For effective monitoring of budget, management of Hardwood Products would need full
year budgeted data and up to date actual data. Data should then be compared and variances
arising should be addressed. Meetings should be arranged at regular intervals between top
and low level management to make sure the actual results are in control. Actions taken
should be documented so that staff could fall upon on those actions whenever necessary.
Another way of monitoring budget is running of a forecast of actual till year end to
understand what the situation will be at year end. If it is indicative of better performance
then management may consider of not taking corrective action.

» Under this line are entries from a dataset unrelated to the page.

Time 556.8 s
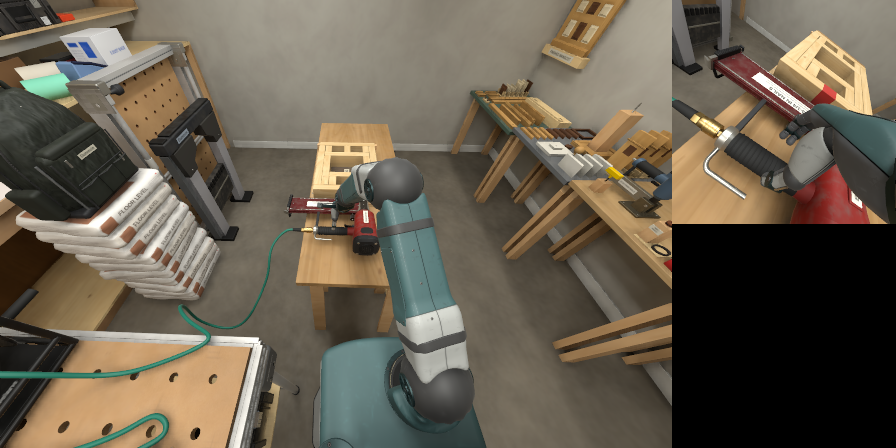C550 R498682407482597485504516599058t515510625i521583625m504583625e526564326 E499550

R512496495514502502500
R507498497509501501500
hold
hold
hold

Analysis of budget variance

Variances are deviations from what was set as a target. They can be either favorable or
adverse. Analysis of budget variance involves understanding of the type of variance.
 Planning Variance: If a variance occurs due to the original budget being unrealistic
or made from false data then rectification or improvement will only be possible by
revisiting the original plan and modify it in accordance with the real situation of
Hardwood Products.
 Operational Variance: If a variance occurs due to staff being not efficient in
conducting its own duties and set goals being not achieved then such a variance is
called as operational variance. To address operational variance, management
needs to sit again with the concerned department to look for the reasons of
deviation and how can one improve worsening results. Management could offer
incentives at the communication phase of the budgeting to reduce chances of
operational variances arising.
Materiality for a variance should also be set. Management should also have an idea of what
should be investigated, improved and what should be ignored. Sometimes variances are also
interlinked. For example, an adverse direct labor price variance may not always be bad as
hiring skillful staff could also result in favorable efficiency variances resulting in overall
benefit for the company. Management should consider analysis from this viewpoint as well.

Conclusion
The purpose of this report is to explain budget objectives, components and assumptions
used in the budget. How should Hardwood Products communicate its budget and method
for its monitoring. How can Hardwood Products analyze variances in a meaningful way to get
better results of its budgeting and control process. In short, budgets require a co-ordinated
effort of all departments of an organization to be implemented successfully.